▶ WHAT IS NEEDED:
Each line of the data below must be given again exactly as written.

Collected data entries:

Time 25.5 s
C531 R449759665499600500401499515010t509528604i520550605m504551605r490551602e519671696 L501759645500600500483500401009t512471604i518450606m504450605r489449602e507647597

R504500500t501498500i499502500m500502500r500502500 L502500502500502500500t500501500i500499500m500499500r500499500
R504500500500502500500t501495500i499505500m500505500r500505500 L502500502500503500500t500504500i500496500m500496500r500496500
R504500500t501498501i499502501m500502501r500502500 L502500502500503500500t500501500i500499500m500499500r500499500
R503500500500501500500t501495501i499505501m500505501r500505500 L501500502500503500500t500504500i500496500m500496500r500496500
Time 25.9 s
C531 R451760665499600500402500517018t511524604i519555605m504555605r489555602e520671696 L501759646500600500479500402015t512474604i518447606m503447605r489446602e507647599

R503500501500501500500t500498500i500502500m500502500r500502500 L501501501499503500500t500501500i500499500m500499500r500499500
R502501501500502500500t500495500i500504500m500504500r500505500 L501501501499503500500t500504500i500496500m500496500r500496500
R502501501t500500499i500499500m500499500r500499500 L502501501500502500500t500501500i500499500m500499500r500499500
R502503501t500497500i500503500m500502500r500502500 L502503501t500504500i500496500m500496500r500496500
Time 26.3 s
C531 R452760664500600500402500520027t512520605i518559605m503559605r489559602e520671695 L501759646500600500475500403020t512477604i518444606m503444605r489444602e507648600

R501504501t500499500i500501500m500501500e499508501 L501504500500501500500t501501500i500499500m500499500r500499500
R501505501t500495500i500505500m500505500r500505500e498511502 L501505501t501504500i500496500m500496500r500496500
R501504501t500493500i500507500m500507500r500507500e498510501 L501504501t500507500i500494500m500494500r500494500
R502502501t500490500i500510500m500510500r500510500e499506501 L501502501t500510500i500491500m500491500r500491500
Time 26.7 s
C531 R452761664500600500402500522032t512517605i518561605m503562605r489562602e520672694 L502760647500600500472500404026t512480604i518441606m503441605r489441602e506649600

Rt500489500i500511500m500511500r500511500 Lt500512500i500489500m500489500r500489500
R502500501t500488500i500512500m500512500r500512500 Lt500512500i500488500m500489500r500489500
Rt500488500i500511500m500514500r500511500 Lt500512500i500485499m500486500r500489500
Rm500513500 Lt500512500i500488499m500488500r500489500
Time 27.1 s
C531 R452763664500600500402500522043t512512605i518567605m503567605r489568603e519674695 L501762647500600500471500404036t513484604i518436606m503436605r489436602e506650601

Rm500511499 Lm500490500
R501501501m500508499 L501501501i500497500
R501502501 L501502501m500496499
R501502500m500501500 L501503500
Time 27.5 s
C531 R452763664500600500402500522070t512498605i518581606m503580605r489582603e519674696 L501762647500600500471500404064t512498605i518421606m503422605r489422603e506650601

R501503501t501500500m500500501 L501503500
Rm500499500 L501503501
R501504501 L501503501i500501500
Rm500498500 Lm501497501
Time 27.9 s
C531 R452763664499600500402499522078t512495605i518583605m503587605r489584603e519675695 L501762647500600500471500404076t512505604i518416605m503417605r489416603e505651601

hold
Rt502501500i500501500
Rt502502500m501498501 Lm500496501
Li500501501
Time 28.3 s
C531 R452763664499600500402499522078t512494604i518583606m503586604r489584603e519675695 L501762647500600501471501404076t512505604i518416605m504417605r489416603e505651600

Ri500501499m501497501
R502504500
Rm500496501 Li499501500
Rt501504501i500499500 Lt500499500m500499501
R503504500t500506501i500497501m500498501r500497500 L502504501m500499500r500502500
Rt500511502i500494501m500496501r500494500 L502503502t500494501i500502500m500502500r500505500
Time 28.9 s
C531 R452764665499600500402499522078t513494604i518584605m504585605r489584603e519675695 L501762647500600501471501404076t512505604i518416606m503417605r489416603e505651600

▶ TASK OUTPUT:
Time 25.5 s
C531 R449759665499600500401499515010t509528604i520550605m504551605r490551602e519671696 L501759645500600500483500401009t512471604i518450606m504450605r489449602e507647597

R504500500t501498500i499502500m500502500r500502500 L502500502500502500500t500501500i500499500m500499500r500499500
R504500500500502500500t501495500i499505500m500505500r500505500 L502500502500503500500t500504500i500496500m500496500r500496500
R504500500t501498501i499502501m500502501r500502500 L502500502500503500500t500501500i500499500m500499500r500499500
R503500500500501500500t501495501i499505501m500505501r500505500 L501500502500503500500t500504500i500496500m500496500r500496500
Time 25.9 s
C531 R451760665499600500402500517018t511524604i519555605m504555605r489555602e520671696 L501759646500600500479500402015t512474604i518447606m503447605r489446602e507647599

R503500501500501500500t500498500i500502500m500502500r500502500 L501501501499503500500t500501500i500499500m500499500r500499500
R502501501500502500500t500495500i500504500m500504500r500505500 L501501501499503500500t500504500i500496500m500496500r500496500
R502501501t500500499i500499500m500499500r500499500 L502501501500502500500t500501500i500499500m500499500r500499500
R502503501t500497500i500503500m500502500r500502500 L502503501t500504500i500496500m500496500r500496500
Time 26.3 s
C531 R452760664500600500402500520027t512520605i518559605m503559605r489559602e520671695 L501759646500600500475500403020t512477604i518444606m503444605r489444602e507648600

R501504501t500499500i500501500m500501500e499508501 L501504500500501500500t501501500i500499500m500499500r500499500
R501505501t500495500i500505500m500505500r500505500e498511502 L501505501t501504500i500496500m500496500r500496500
R501504501t500493500i500507500m500507500r500507500e498510501 L501504501t500507500i500494500m500494500r500494500
R502502501t500490500i500510500m500510500r500510500e499506501 L501502501t500510500i500491500m500491500r500491500
Time 26.7 s
C531 R452761664500600500402500522032t512517605i518561605m503562605r489562602e520672694 L502760647500600500472500404026t512480604i518441606m503441605r489441602e506649600

Rt500489500i500511500m500511500r500511500 Lt500512500i500489500m500489500r500489500
R502500501t500488500i500512500m500512500r500512500 Lt500512500i500488500m500489500r500489500
Rt500488500i500511500m500514500r500511500 Lt500512500i500485499m500486500r500489500
Rm500513500 Lt500512500i500488499m500488500r500489500
Time 27.1 s
C531 R452763664500600500402500522043t512512605i518567605m503567605r489568603e519674695 L501762647500600500471500404036t513484604i518436606m503436605r489436602e506650601

Rm500511499 Lm500490500
R501501501m500508499 L501501501i500497500
R501502501 L501502501m500496499
R501502500m500501500 L501503500
Time 27.5 s
C531 R452763664500600500402500522070t512498605i518581606m503580605r489582603e519674696 L501762647500600500471500404064t512498605i518421606m503422605r489422603e506650601

R501503501t501500500m500500501 L501503500
Rm500499500 L501503501
R501504501 L501503501i500501500
Rm500498500 Lm501497501
Time 27.9 s
C531 R452763664499600500402499522078t512495605i518583605m503587605r489584603e519675695 L501762647500600500471500404076t512505604i518416605m503417605r489416603e505651601

hold
Rt502501500i500501500
Rt502502500m501498501 Lm500496501
Li500501501
Time 28.3 s
C531 R452763664499600500402499522078t512494604i518583606m503586604r489584603e519675695 L501762647500600501471501404076t512505604i518416605m504417605r489416603e505651600

Ri500501499m501497501
R502504500
Rm500496501 Li499501500
Rt501504501i500499500 Lt500499500m500499501
R503504500t500506501i500497501m500498501r500497500 L502504501m500499500r500502500
Rt500511502i500494501m500496501r500494500 L502503502t500494501i500502500m500502500r500505500
Time 28.9 s
C531 R452764665499600500402499522078t513494604i518584605m504585605r489584603e519675695 L501762647500600501471501404076t512505604i518416606m503417605r489416603e505651600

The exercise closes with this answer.